Pregnancy brings with it a host of new health concerns, and for some women, an increase in anxiety. Although it’s usually a joyful event for the mother-to-be, it often brings with it an increased risk for anxiety attacks. In many situations, a visit to the doctor will leave you with a prescription for anti-anxiety medication, but is this type of medication safe for pregnant women? This article will address that pertinent issue, and provide you with a few strategies to overcome your anxiety.
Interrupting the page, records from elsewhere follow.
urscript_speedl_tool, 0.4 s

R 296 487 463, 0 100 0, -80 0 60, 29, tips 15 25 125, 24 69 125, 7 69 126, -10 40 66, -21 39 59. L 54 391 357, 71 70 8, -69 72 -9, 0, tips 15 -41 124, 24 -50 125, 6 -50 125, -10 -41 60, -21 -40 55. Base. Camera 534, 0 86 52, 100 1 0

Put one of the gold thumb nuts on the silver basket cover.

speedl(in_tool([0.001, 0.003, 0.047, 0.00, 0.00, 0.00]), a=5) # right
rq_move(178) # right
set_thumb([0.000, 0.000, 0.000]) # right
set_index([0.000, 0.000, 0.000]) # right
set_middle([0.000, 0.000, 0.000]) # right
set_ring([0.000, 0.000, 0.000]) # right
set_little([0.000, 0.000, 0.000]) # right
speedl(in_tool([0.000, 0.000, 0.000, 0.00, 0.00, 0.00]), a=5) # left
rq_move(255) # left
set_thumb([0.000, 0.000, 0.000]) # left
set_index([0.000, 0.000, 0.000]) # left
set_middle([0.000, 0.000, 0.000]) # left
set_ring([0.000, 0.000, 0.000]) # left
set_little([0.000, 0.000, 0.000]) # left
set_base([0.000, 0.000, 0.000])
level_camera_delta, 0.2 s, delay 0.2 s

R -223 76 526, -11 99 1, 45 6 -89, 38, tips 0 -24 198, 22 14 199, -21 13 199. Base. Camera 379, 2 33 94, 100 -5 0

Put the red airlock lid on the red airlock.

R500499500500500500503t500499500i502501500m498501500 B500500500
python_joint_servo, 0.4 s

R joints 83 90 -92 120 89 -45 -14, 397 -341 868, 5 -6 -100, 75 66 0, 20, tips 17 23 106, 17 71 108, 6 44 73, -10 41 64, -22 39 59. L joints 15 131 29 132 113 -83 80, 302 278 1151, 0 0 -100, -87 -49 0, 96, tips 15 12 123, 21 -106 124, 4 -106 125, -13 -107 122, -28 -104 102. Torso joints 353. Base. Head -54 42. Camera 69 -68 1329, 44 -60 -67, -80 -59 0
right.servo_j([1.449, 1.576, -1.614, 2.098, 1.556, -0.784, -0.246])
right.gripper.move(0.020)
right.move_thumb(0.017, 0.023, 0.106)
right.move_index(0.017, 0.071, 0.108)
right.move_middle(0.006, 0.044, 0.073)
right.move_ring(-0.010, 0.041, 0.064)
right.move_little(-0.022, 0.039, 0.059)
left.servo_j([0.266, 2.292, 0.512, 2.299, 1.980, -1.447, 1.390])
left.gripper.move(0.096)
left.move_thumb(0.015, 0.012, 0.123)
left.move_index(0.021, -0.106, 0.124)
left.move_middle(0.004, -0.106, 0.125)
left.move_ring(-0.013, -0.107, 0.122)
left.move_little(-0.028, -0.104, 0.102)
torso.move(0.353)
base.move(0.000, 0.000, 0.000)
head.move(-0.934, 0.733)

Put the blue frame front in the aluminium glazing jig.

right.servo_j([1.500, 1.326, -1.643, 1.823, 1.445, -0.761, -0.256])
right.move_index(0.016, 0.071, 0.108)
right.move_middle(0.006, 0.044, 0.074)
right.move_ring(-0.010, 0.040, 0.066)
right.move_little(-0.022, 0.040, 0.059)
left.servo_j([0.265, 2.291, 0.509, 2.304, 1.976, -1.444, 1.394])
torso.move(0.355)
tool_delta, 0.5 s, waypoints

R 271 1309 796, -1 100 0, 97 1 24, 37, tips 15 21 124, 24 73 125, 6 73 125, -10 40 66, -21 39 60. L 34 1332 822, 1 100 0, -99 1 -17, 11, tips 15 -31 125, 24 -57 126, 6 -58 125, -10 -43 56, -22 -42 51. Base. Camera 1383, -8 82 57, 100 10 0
The connection between a mother and her unborn baby is still shrouded in mystery in many ways, and sometimes it’s difficult to determine how much of the mother’s actions have a lasting effect on the child. A recent online ADAA poll showed that 52 percent of mothers reported an increase of anxiety during their pregnancy. Most health experts believe that excessive stress and anxiety can be harmful to the developing fetus, so if you are suffering from those issues, it’s very important that you take action. One would reasonably conclude that now is the time to take anti-anxiety medications, but studies examining potential negative medical outcomes from anti-anxiety medicines on the fetus have been mixed. Generally, doctors will prescribe these medications during pregnancy, but they should be taken with a note of caution. As is the case with anyone taking these medications, they come with the potential for many negative side effects, and are notorious for being very addictive. The American Psychiatric Association and the American College of Obstetricians recommend that women who have mild symptoms taper off their medicine for six months or longer before conceiving. However, those with severe anxiety should consult with their physicians, and possible stay on their medication due to their heightened risk of relapse.
If possible, you should try to exhaust natural alternatives before resorting to medication as a last resort. You can begin by learning how to breathe properly, as most people breathe far too shallowly. Take a deep breath from your diaphragm, hold the breath for five seconds, and then slowly release. It’s important to practice your breathing technique every day, as it will come in handy during periods of high anxiety. Mindfulness meditation may also be helpful, and you can begin to do this by closing your eyes and focusing on a peaceful, relaxing scene, and paying close attention to how your body feels.
In addition to proper breathing and meditation, you should also consider “retraining” your brain through cognitive-behavioral therapy. In order to this, you’ll have to find a psychologist, counselor or licensed clinical social worker who is specifically trained in this type of therapy. More traditional forms of talk therapy aren’t nearly as helpful to the anxiety sufferer as cognitive-behavioral therapy, because this type of therapy addresses the thoughts that are causing your anxiety in the present, and focuses less on what happened in your past. Cognitive-behavioral therapy teaches you how to identify common distortions in your thinking, and shows you how to change those distortions into more realistic and productive modes of thinking. For example, a cognitive distortion that is very common among anxiety sufferers is catastrophizing, colloquially referred to as “making a mountain out of a molehill.” If you engage in this type of thinking frequently, you’ll soon learn through therapy to step back and realistically assess the situation that is making you anxious. It’s important to note that cognitive-behavioral therapy is not the same as positive thinking, as its aim is to lead you into false, Pollyanna-type delusions, but rather to see life through a realistic lens.
In conclusion, you don’t have to jeopardize your health and the health of your body by constantly trying to fight your anxiety on your own. The methods in this article are just a few of the weapons at your disposal, and using them will entail a more serene, peaceful life you and your new child.
“Pregnancy and Medication.” Anxiety and Depression Association of America. <http:www.adaa.org> 18 Jan 2012.